“İnsanın içinde olduğu hal ona en yabancı haldir. Deli deliliğini, genç gençliğini, ihtiyar fıkradığını bilmez. Birisi yeri gelir de söylerse bunları duyar, duyar da yine anlamaz.”
“ Dünya kendi hakikatleri hakkında tamamen yalancı ve ikiyüzlüdür. Dünya bir ahlaksıza namuslu ve saffet sahibi muamelesi yapan adamın perişanlığını ve zilletini, ona yüksek ve kutsal muamelesi yapanı perişan ederek yaşatır. “
Bir insana veda etmek gibidir bazı kitapları bitirmek. Emrah Serbes uzun yıllar önce tanıştığım bir yazar. Kendisini kişiliğinden ziyade yazdıkları ile değerlendirmeye çalıştım hep.

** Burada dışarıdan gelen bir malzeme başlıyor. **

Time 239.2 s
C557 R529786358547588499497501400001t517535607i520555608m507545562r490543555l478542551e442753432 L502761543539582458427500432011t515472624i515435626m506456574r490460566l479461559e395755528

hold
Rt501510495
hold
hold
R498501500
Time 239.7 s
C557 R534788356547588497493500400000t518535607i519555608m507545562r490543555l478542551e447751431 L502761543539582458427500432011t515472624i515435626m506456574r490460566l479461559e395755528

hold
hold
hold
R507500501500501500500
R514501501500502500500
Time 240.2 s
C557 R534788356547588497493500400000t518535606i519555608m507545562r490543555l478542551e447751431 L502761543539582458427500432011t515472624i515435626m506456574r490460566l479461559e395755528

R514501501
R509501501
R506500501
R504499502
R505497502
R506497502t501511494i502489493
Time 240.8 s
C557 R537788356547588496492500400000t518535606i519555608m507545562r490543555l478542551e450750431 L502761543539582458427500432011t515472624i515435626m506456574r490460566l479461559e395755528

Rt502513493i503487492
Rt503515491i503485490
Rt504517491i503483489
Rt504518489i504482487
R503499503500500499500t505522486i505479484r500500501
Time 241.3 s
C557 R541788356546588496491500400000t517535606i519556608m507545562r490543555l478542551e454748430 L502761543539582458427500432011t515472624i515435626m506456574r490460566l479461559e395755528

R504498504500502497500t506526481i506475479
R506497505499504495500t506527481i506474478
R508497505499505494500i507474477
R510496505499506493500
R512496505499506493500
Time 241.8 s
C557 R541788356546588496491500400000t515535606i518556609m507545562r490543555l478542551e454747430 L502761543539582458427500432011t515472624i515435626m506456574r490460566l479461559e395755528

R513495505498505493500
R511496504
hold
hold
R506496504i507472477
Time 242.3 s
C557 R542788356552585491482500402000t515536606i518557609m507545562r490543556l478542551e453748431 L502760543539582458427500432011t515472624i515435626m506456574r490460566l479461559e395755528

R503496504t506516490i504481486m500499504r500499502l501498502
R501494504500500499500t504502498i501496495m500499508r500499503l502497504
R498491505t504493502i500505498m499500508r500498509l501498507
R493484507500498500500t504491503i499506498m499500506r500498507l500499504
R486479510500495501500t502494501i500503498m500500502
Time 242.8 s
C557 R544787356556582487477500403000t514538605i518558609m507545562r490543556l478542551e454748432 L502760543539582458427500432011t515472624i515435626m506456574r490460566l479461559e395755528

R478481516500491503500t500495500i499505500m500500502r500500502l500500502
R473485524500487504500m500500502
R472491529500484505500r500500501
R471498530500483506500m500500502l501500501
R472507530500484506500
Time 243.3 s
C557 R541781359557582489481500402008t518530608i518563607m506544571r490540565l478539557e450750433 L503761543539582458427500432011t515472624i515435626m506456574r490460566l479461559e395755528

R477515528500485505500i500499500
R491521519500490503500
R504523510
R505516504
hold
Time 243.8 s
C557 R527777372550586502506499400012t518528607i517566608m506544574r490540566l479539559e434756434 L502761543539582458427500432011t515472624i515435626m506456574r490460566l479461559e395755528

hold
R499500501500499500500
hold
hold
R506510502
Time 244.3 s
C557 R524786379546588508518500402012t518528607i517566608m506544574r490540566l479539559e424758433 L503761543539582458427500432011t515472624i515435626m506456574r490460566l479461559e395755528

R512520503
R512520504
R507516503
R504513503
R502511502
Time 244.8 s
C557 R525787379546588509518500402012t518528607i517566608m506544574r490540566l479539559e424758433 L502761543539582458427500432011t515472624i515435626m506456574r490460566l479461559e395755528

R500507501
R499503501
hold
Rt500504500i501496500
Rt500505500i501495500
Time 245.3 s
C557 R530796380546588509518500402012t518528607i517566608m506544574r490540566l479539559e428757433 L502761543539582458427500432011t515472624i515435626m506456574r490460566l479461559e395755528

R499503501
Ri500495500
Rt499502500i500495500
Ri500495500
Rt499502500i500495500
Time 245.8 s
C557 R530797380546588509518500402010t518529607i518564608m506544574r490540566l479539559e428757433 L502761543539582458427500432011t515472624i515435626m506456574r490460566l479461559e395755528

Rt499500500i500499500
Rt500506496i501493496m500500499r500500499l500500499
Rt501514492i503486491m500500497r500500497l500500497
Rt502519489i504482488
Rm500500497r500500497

Zira bir yazarın kim olduğundan ziyade ne yazdığı daha önemlidir diye düşünüyorum. İlk olarak “Erken Kaybedenler” kitabını okumuştum. Belkide hayatımda okuduğum gerçeğe en yakın hikayelerdi. “Hikayem paramparça” ise ona benzer bir kitap. Toplamda 69 başlık altında kısa hikayeler anlatmaya çalışmış bu kitabında Emrah Serbes. Bunlardan en çok beğendiğim “Galip İşhanı” ve “Bira ve Kahve” oldu. Okuyan herkesin hayatından bir parça bulacağı bir kitap olduğunu düşünüyorum. İyi okumalar...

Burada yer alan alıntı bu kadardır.